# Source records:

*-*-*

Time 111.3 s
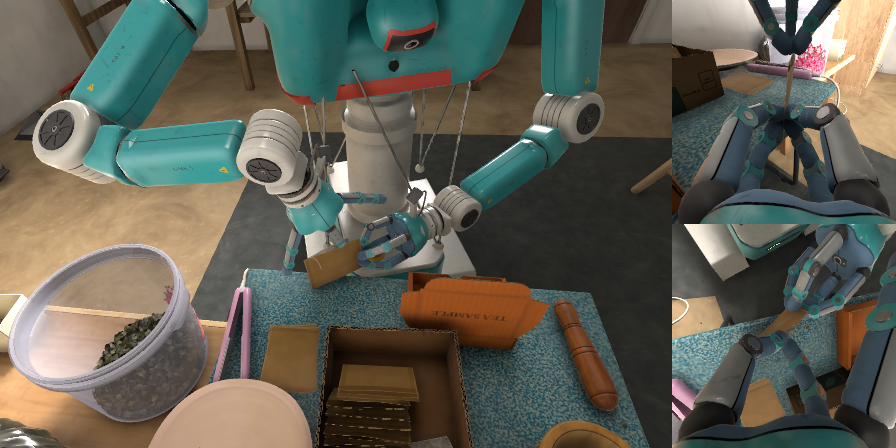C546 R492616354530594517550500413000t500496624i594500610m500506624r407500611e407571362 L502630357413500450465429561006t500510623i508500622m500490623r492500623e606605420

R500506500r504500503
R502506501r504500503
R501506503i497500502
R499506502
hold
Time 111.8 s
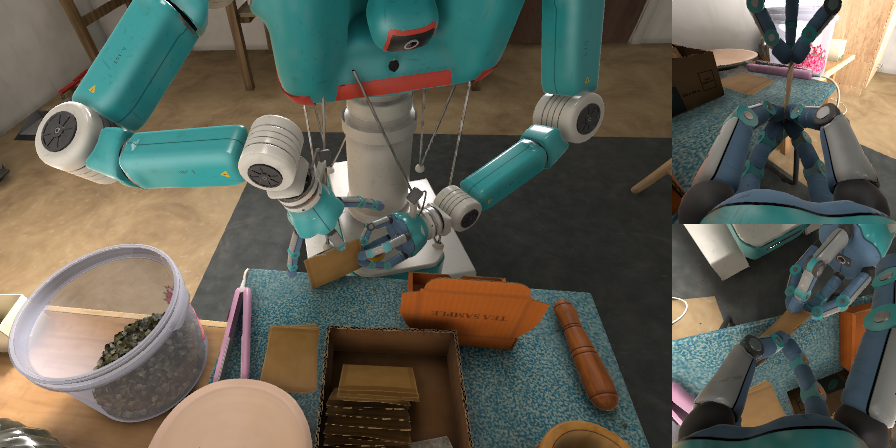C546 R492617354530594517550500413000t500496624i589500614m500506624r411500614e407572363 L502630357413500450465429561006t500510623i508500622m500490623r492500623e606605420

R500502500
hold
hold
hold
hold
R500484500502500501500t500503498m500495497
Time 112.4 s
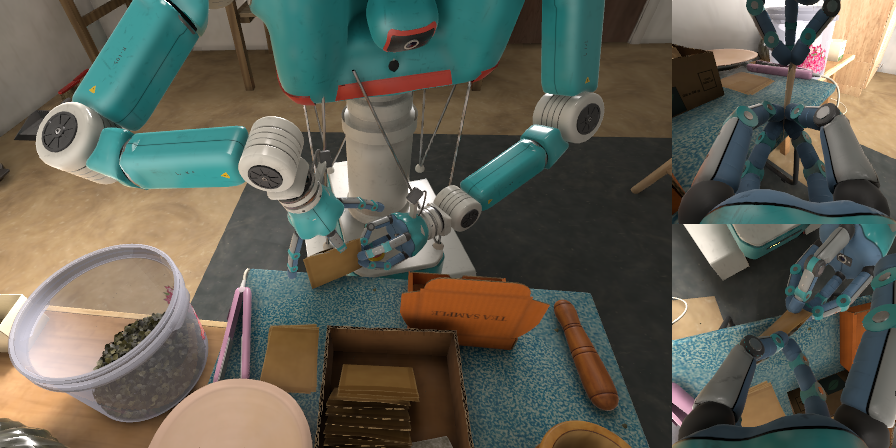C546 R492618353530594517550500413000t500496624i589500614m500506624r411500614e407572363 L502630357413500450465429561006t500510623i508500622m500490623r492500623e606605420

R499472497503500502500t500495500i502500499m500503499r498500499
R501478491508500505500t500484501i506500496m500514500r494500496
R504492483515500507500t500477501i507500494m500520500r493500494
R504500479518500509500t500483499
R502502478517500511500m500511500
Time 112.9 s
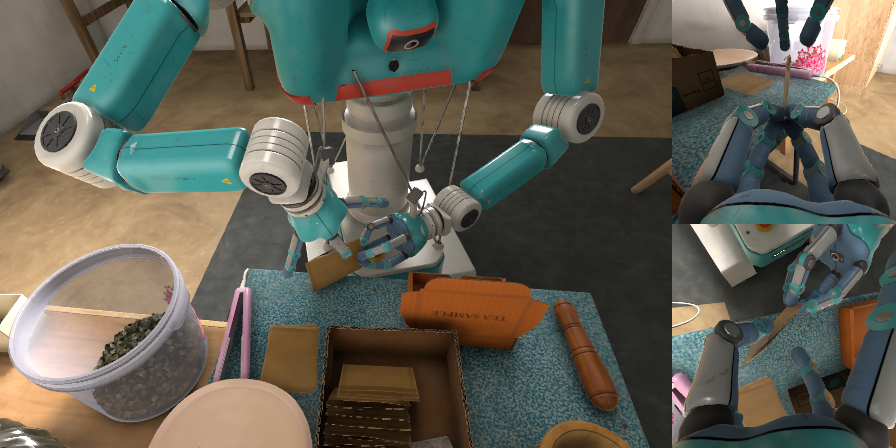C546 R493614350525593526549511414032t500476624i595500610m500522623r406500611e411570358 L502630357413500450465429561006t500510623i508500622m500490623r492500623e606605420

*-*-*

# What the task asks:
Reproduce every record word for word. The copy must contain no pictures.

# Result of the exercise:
Time 111.3 s
C546 R492616354530594517550500413000t500496624i594500610m500506624r407500611e407571362 L502630357413500450465429561006t500510623i508500622m500490623r492500623e606605420

R500506500r504500503
R502506501r504500503
R501506503i497500502
R499506502
hold
Time 111.8 s
C546 R492617354530594517550500413000t500496624i589500614m500506624r411500614e407572363 L502630357413500450465429561006t500510623i508500622m500490623r492500623e606605420

R500502500
hold
hold
hold
hold
R500484500502500501500t500503498m500495497
Time 112.4 s
C546 R492618353530594517550500413000t500496624i589500614m500506624r411500614e407572363 L502630357413500450465429561006t500510623i508500622m500490623r492500623e606605420

R499472497503500502500t500495500i502500499m500503499r498500499
R501478491508500505500t500484501i506500496m500514500r494500496
R504492483515500507500t500477501i507500494m500520500r493500494
R504500479518500509500t500483499
R502502478517500511500m500511500
Time 112.9 s
C546 R493614350525593526549511414032t500476624i595500610m500522623r406500611e411570358 L502630357413500450465429561006t500510623i508500622m500490623r492500623e606605420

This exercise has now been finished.